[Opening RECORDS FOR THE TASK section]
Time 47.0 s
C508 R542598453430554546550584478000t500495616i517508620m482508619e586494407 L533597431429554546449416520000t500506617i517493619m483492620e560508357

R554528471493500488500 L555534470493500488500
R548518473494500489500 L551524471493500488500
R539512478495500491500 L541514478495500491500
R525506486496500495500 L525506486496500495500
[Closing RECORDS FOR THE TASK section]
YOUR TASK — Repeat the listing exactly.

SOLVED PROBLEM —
Time 47.0 s
C508 R542598453430554546550584478000t500495616i517508620m482508619e586494407 L533597431429554546449416520000t500506617i517493619m483492620e560508357

R554528471493500488500 L555534470493500488500
R548518473494500489500 L551524471493500488500
R539512478495500491500 L541514478495500491500
R525506486496500495500 L525506486496500495500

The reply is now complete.